Sebuah "orkes mini" (biasanya satu bipla, satu atau dua gitar, selo, kadang-kadang juga tambur) memperdengarkan lagu-lagu mars atau irama lain dengan bersemangat di depan gedung.
Mereka berusaha menarik perhatian khalayak. Para penonton bergerombol di sana-sini; melihat-lihat still photos yang terpampang di balik kaca pada dinding, mengamat-amati poster, antri di loket atau bersandar pada pilar gedung sambil ngobrol dan mengunyah palamanis, kwaci atau yang dinamakan kacang arab.

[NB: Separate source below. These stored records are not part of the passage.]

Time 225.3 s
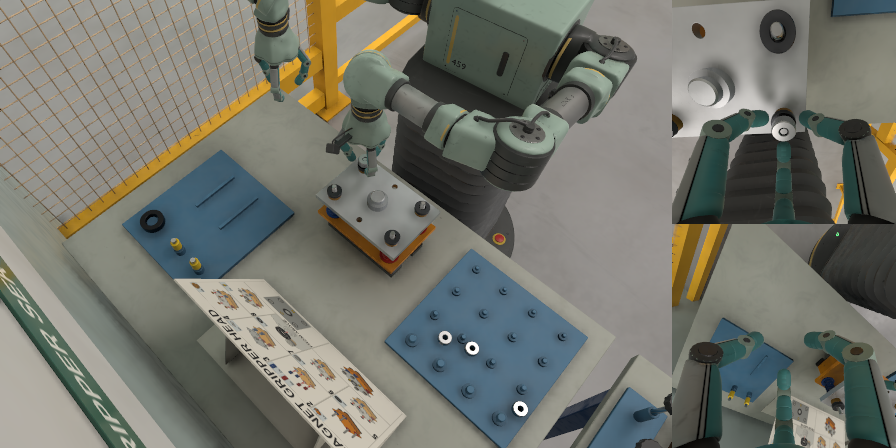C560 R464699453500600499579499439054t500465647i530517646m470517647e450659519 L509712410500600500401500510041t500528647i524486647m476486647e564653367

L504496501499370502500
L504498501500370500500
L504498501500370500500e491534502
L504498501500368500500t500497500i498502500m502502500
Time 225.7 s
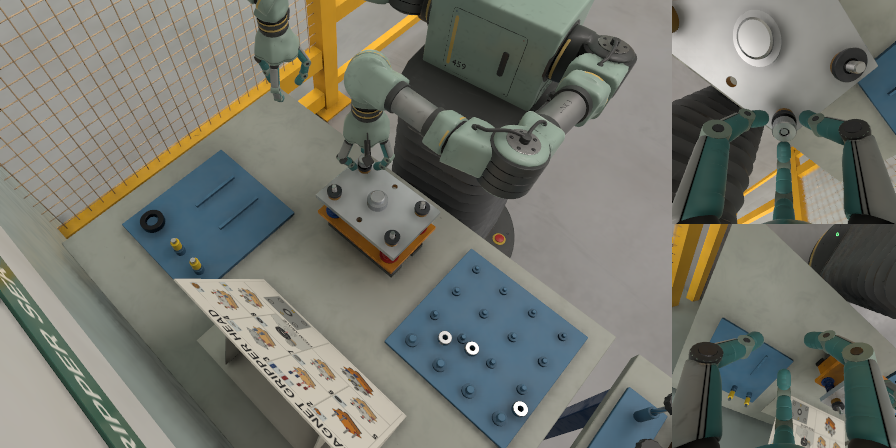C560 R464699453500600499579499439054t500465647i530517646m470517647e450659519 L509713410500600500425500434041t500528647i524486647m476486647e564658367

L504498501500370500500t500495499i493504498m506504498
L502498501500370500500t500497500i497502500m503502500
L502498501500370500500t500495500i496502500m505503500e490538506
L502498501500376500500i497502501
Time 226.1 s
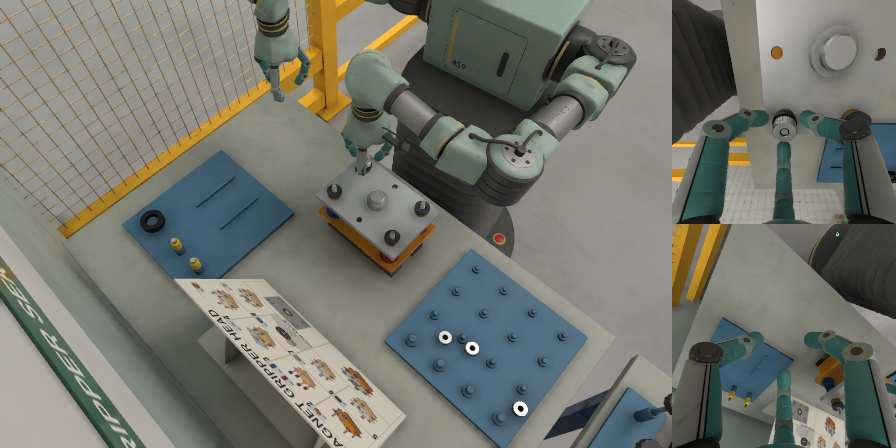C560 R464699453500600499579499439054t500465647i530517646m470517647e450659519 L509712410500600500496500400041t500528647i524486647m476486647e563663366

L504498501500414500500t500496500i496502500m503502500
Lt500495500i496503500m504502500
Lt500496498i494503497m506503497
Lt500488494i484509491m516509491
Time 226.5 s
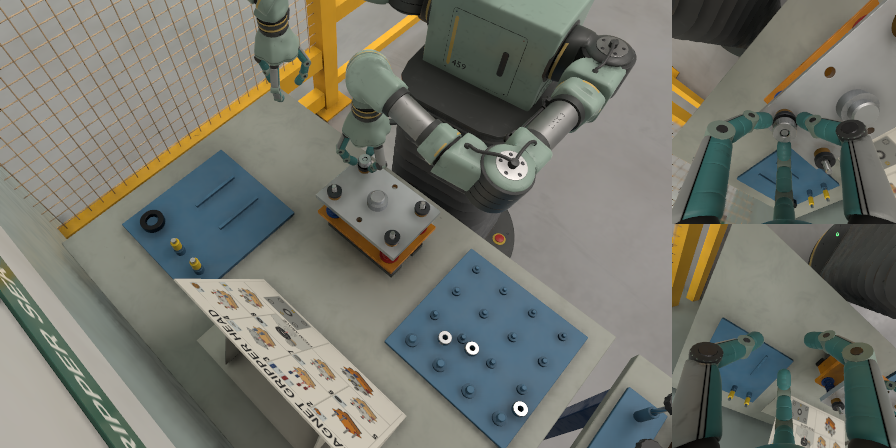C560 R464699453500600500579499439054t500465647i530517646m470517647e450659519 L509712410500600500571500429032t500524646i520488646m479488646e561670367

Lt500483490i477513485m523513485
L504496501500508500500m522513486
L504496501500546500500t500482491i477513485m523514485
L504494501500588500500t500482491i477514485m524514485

Anak-anak tanggung penjaja makanan berseliweran di antara orang banyak itu sambil menawarkan barang-barang dagangan mereka dengan suara lantang. Teriakan "Palamanis! Palamanis!', "Kwaci! Kwaci!" dan "Kacang Arab!" seakan-akan hendak menyaingi lagu-lagu orkes mini, percakapan calon-calon penonton dan hiruk pikuk kendaraan-kendaraan yang lalu lalang di jalan raya depan gedung.
Akan halnya kacang Arab, makanan yang populer pada masa itu, kini tidak pernah terlihat ada yang memperdagangkannya lagi. Kacang ini berwarna kekuningg-kuningan, agak lebih besar daripada biji lada putih dan dijual sudah tergoreng kering (tanpa minyak).
Rasanya lezat dan renyah. Dengan uang satu sen kita mendapat satu contong kecil. Satu contong besar berharga sebenggol, cukup banyak untuk dinikmati bersama beberapa teman tanpa ada yang merasa kekurangan.
Lumayan juga untuk 'goyang janggut' sambil menantikan pertunjukan dimulai.
Lain dulu lain sekarang
Sama halnya dengan kebiasaan sekarang, tempo doeloe pun ada dua kali pertunjukan malam: jam 7.30 dan jam 9.00 (istilah sekarang jam 19.30 dan 21.00). Pertunjukan matine di hari-hari Minggu dan raya, pagi atau siang belum dikenal masa itu. Apalagi pertunjukan tengah malam atau midnight show.
Sementara itu, berbeda dengan keadaan sekarang, tempo doeloe tempat duduk bagi penonton-penonton wanita dan pria dipisahkan sebuah lorong yang membelah sepanjang tengah-tengah bangsal dari depan ke belakang. Papan penunjuk dengan tulisan "perempuan" di bagian kiri bangsal menunjukkan bahwa kursi-kursi di situ untuk wanita.
Di sebelah kanan ada papan pemberitahuan bahwa kursi-kursi di sana untuk para penonton "lelaki". Hal itu mungkin berdasarkan pertimbangan sopan santun yang berlaku di zaman itu. Aturan pemisahan itu tidak dipatuhi dengan ketat. Biasanya mereka yang membawa istri duduk bersama di bagian "perempuan" atau bagian "lelaki", tanpa ada yang menghiraukan, melarang atau memrotes.
Maklum, mereka tidak mau duduk terpisah, karena bisa berabe kalau nanti pertunjukan bubar dan penonton berjubelan keluar. Hal lain yang berbeda dengan pertunjukan-pertunjukan bioskop sekarang adalah bahwa tempo doeloe tidak ada peraturan "untuk 13 tahun (atau 17 tahun) ke atas".
Akibatnya banyak anak-anak kecil ikut orangtuanya menonton. Bahkan kadang kala bayi-bayi yang menyusu bukan merupakan pemandangan aneh.